Monitor serum CPK levels during AUGTYRO treatment and monitor CPK levels every 2 weeks during the first month of treatment and as needed in patients reporting unexplained muscle pain, tenderness, or weakness. Initiate supportive care as clinically indicated. Based on severity, withhold and then resume AUGTYRO at the same or reduced dose upon improvement [see Dosage and Administration (2.5)].

Hyperuricemia

AUGTYRO can cause hyperuricemia.

Among the 426 patients treated with AUGTYRO, 21 patients (5%) experienced hyperuricemia reported as an adverse reaction and 0.7% of patients experienced Grade 3 or 4 hyperuricemia. One patient without pre-existing gout required urate-lowering medication.

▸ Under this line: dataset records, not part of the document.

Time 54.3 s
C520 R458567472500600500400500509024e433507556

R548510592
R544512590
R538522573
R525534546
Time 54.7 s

Monitor serum uric acid levels prior to initiating AUGTYRO and periodically during treatment. Initiate treatment with urate-lowering medications as clinically indicated. Withhold and then resume at the same or reduced dose upon improvement, or permanently discontinue AUGTYRO based on severity [see Dosage and Administration (2.5)].

Skeletal Fractures

AUGTYRO can cause skeletal fractures.

Among 426 adult patients who received AUGTYRO, fractures occurred in 2.3%. Fractures involved the ribs (0.5%), feet (0.5%), spine (0.2%), acetabulum (0.2%), sternum (0.2%), and ankles (0.2%). Some fractures occurred at sites of disease and prior radiation therapy. The median time to fracture was 71 days (range: 31 days to 1.4 years). AUGTYRO was interrupted in 0.3% of patients.

Of 26 evaluable patients in an ongoing open-label study in pediatric patients, fractures occurred in one 12-year-old patient (ankle/foot) and one 10-year-old patient (stress fracture). AUGTYRO was interrupted in both patients. AUGTYRO is not approved for use in pediatric patients less than 12 years of age [see Pediatric Use (8.4)].

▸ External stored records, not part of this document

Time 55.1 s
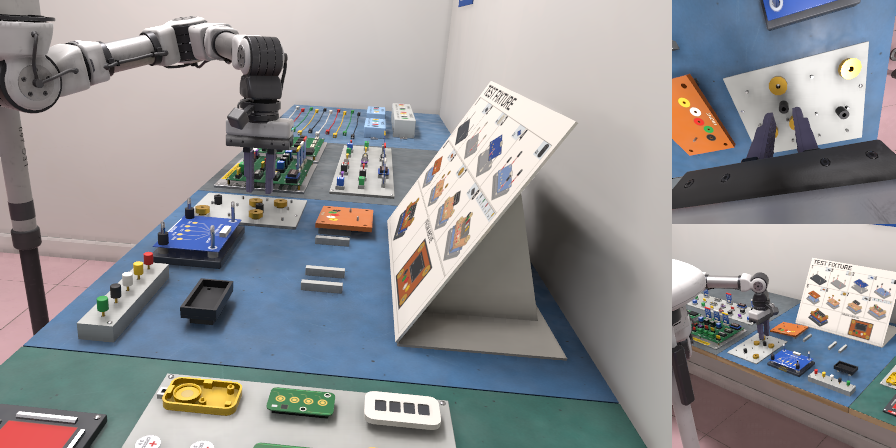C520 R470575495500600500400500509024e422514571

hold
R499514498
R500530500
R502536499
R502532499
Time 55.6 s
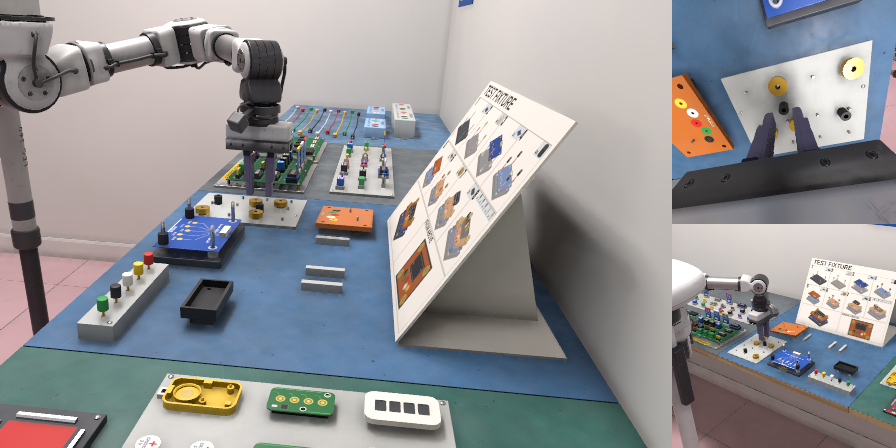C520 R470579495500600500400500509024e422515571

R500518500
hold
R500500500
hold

Promptly evaluate patients with signs or symptoms (e.g., pain, changes in mobility, deformity) of fractures. There are no data on the effects of AUGTYRO on healing of known fractures and risk of future fractures.

Embryo-Fetal Toxicity

Based on literature reports in humans with congenital mutations leading to changes in tropomyosin receptor tyrosine kinase (TRK) signaling, findings from animal studies, and its mechanism of action, AUGTYRO can cause fetal harm when administered to a pregnant woman.

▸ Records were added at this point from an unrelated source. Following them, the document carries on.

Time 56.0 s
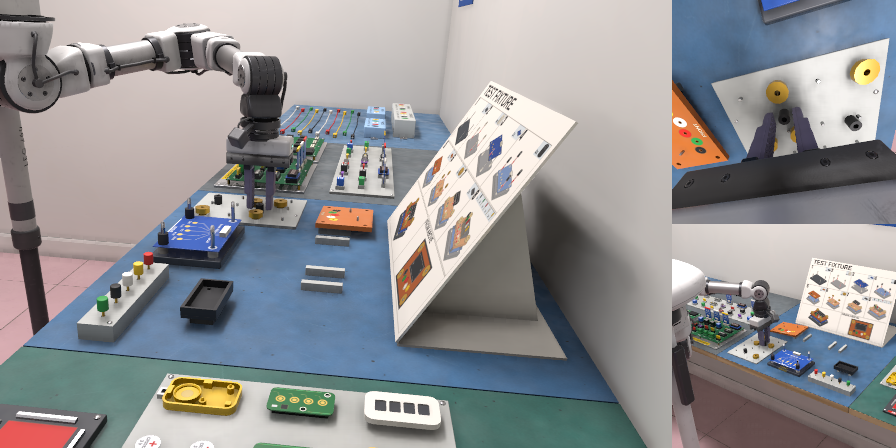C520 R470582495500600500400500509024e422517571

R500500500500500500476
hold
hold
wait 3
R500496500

Oral administration of repotrectinib to pregnant rats during the period of organogenesis resulted in fetal malformations at doses approximately 0.3 times the recommended 160 mg twice daily dose based on body surface area (BSA).

Advise pregnant women of the potential risk to a fetus. Advise females of reproductive potential to use effective non-hormonal contraception during treatment with AUGTYRO and for 2 months following the last dose, since AUGTYRO can render some hormonal contraceptives ineffective [see Drug Interactions (7.2)].Advise male patients with female partners of reproductive potential to use effective contraception during treatment with AUGTYRO and for 4 months after the last dose [see Use in Specific Populations (8.1, 8.3)].